This document outlines the architecture of the code in this repo. It goes into some detail on the abstractions that we have, what their intent is and how they interact with each other. This document is NOT meant to be documentation on how to use Amplify Gen2. For that, see https://docs.amplify.aws/gen2/
This is a living document that will (hopefully) be updated as the project evolves. If you spot something that is incorrect, please open a pull request with an update! And if you are working on a change that will impact the correctness of this document, please include a corresponding change here.
The audience for this doc is anyone that wants a deeper understanding of how the packages in the amplify-backend
repo work and what design decisions we have made.
If you want to contribute to the project, this document is a great way to get familiarized with what's going on in the codebase. Setting up your dev environment and poking around is another great way! For that see the Contributing guide.
Tenets are preferences for one way of doing things where the alternative is not necessarily bad, but we have chosen to do it a certain way because we think it is more consistent/maintainable/readable/etc. Tenets are also not dogma. In some situations it makes sense to do something that goes against a tenet.
In no particular order:
- Composition > inheritance
- Dependency injection > importing implementations
- Automated test setup > 100% E2E coverage
- Copying once > refactoring
- Refactoring > copying twice
- Convention > configuration
- Compile-time failures > runtime failures
- Simple code > clever code
- Writing small utilities > pulling in dependencies
- count(unit tests) >> count(integration tests) >> count(e2e tests) >> count(canary tests)
We use the following set of tools for managing our code and developer workflows
- npm for package management
- node:test for testing
- prettier for formatting
- eslint for linting and static analysis
- changesets for release management
- typescript for type checking
- tsdoc for generating docs
- api-extractor for visualizing the exported surface area of our packages
- c8 for collecting test coverage information
- husky and lint-staged for running git hooks
The amplify-backend
repo is a monorepo with several packages under the packages
directory.
We have a scripts
directory where repo tooling scripts live. All scripts should be written in TypeScript.
The templates
directory contains some package templates that can be copied into the packages
directory using npm run new -- --template=<template name> --name=<new package name>
The .changeset
directory contains changeset
config and change descriptions for unreleased changes. See changesets docs for more information on this.
The .github
directory contains our GitHub actions and workflows
The .husky
directory contains our git hooks
Within the packages
directory are each of the packages that we publish to npm (except the integration-tests
package which is not published)
The following diagram has a basic dependency graph of the package structure. This graph does not contain every package and dependency in the repo but it gives a general idea of the structure.

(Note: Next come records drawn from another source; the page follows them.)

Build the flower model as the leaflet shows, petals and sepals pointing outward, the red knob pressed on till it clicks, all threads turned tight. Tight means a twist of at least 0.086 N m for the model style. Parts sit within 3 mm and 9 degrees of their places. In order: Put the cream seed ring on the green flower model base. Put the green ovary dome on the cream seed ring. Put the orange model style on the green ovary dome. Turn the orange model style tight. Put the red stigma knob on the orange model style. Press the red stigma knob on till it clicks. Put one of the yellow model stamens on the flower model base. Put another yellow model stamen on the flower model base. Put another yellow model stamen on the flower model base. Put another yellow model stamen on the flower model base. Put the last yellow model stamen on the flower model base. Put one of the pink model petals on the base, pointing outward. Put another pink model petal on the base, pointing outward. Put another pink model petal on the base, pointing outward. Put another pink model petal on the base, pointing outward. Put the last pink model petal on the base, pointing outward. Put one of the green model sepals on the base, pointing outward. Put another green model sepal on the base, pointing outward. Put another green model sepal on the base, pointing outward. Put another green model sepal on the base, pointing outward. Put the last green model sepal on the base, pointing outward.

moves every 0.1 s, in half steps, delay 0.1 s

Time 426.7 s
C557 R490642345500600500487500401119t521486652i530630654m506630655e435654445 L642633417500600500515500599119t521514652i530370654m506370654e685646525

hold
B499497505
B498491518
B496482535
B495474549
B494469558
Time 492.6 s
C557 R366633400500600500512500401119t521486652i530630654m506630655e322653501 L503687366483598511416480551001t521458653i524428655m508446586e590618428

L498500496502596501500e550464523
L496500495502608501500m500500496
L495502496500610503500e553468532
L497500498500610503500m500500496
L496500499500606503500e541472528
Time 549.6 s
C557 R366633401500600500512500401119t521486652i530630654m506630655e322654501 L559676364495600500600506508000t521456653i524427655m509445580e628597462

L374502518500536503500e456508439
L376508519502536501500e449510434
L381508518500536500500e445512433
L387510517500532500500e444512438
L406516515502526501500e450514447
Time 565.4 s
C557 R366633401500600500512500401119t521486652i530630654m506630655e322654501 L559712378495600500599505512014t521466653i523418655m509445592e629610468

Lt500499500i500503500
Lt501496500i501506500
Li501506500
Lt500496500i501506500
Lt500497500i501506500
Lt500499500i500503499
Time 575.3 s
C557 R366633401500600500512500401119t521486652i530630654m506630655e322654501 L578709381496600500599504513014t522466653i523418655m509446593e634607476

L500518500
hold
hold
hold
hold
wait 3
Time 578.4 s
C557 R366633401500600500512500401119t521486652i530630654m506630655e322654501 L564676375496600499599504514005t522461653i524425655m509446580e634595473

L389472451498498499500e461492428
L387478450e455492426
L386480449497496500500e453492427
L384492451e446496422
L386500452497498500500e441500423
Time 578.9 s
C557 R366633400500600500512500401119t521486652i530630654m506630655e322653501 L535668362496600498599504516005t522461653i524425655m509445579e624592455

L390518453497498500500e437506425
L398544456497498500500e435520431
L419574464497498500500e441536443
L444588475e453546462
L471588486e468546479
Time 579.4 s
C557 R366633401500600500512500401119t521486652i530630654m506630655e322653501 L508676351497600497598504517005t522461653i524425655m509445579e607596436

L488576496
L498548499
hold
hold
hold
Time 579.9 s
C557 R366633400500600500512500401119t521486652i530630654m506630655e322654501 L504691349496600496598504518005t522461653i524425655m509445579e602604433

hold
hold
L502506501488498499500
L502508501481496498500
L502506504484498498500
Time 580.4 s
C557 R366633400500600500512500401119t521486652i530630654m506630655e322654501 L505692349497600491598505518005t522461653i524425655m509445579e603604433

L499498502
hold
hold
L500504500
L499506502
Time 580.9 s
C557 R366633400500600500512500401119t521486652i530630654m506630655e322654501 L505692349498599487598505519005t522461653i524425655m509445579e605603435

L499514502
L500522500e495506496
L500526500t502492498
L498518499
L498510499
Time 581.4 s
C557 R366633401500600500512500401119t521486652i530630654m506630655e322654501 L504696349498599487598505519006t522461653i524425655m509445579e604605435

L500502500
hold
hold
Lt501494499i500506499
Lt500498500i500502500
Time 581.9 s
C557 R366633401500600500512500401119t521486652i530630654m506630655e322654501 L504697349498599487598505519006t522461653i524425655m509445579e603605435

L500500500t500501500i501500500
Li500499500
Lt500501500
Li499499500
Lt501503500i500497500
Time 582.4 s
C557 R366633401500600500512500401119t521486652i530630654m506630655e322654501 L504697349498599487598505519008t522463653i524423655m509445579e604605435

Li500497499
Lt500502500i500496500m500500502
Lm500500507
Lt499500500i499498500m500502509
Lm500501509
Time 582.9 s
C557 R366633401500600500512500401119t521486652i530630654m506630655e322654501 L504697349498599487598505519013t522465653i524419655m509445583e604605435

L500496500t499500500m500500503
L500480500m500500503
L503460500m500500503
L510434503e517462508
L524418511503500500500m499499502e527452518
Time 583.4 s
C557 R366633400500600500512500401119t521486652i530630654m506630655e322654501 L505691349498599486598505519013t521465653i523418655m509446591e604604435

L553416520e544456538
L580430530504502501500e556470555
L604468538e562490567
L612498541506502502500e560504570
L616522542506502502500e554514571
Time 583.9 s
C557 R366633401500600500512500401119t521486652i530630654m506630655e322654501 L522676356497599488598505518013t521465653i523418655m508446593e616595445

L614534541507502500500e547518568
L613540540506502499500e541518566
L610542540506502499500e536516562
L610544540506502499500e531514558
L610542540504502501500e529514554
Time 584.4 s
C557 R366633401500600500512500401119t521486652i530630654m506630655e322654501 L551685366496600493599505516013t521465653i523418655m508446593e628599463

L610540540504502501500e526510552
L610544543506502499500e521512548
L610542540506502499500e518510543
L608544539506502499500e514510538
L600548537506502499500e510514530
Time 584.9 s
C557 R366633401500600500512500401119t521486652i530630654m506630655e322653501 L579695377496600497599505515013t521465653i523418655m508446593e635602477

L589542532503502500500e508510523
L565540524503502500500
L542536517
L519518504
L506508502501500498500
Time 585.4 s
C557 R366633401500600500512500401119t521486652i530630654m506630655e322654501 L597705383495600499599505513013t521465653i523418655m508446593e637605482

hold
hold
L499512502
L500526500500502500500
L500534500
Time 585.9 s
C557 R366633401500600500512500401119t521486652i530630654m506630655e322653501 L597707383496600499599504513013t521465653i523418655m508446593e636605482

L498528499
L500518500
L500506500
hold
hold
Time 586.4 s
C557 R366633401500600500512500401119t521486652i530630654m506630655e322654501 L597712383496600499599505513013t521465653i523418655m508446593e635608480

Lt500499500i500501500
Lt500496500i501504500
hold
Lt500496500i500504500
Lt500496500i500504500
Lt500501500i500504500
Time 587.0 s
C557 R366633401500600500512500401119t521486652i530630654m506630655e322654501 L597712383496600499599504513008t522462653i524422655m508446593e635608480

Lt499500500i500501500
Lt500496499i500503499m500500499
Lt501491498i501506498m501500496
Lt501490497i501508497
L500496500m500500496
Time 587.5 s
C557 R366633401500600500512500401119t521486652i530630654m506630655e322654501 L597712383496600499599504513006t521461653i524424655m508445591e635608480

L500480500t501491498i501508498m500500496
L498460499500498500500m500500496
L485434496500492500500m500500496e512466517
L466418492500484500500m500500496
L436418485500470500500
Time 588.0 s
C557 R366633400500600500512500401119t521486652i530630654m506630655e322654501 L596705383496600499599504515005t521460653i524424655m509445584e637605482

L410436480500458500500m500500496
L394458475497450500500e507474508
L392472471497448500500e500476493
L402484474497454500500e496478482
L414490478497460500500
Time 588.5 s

At the root, the customer project declares a dependency on @aws-amplify/backend-cli
and @aws-amplify/backend
. The backend-cli package depends on several packages for handling various subcommands.
The backend package depends on several feature vertical packages (auth, data, storage, functions). The feature vertical packages implement interfaces defined in plugin-types which the backend package also depends on.
The delination between the packages in the "Command line process" and "Synth process" will make more sense after reading the Component design section below
Becuase Amplify Gen2 is a CDK app, you should have a solid understanding of how CDK works before continuing on. You should understand how the CDK CLI (aws-cdk) invokes the CDK App which is synthesized into CloudAssembly. Then how aws-cdk
reads and uploads CloudAssembly assets and templates during deployment to S3 and CloudFormation. Some reading material here includes:
- https://docs.aws.amazon.com/cdk/v2/guide/apps.html
- https://docs.aws.amazon.com/cdk/api/v2/docs/aws-cdk-lib.cx_api.CloudAssembly.html
- https://docs.aws.amazon.com/cdk/v2/guide/assets.html
- https://docs.aws.amazon.com/cdk/v2/guide/get_context_var.html
At the highest level, there are four processes at play when running Gen2 local tooling:
- The Amplify command line process. This process is responsible for parsing command line arguments (we use yargs for this) and delegating to handlers to execute logic based on the command. Some of the commands create and update stacks and some commands read stack output and metadata that has already been deployed
- The aws-cdk process which is spawned to perform CDK synth and deploy operations
- The CDK synth process which is spawned by aws-cdk
- AWS CloudFormation service is called by aws-cdk after synth to create/update/delete stacks
The following diagram shows the relationship between these high-level components:
Another level deeper, we can look at the components that make up the Amplify command line process and the Amplify part of the CDK Synth Process. aws-cdk and CloudFormation are external dependencies so we won't go into their specifics here.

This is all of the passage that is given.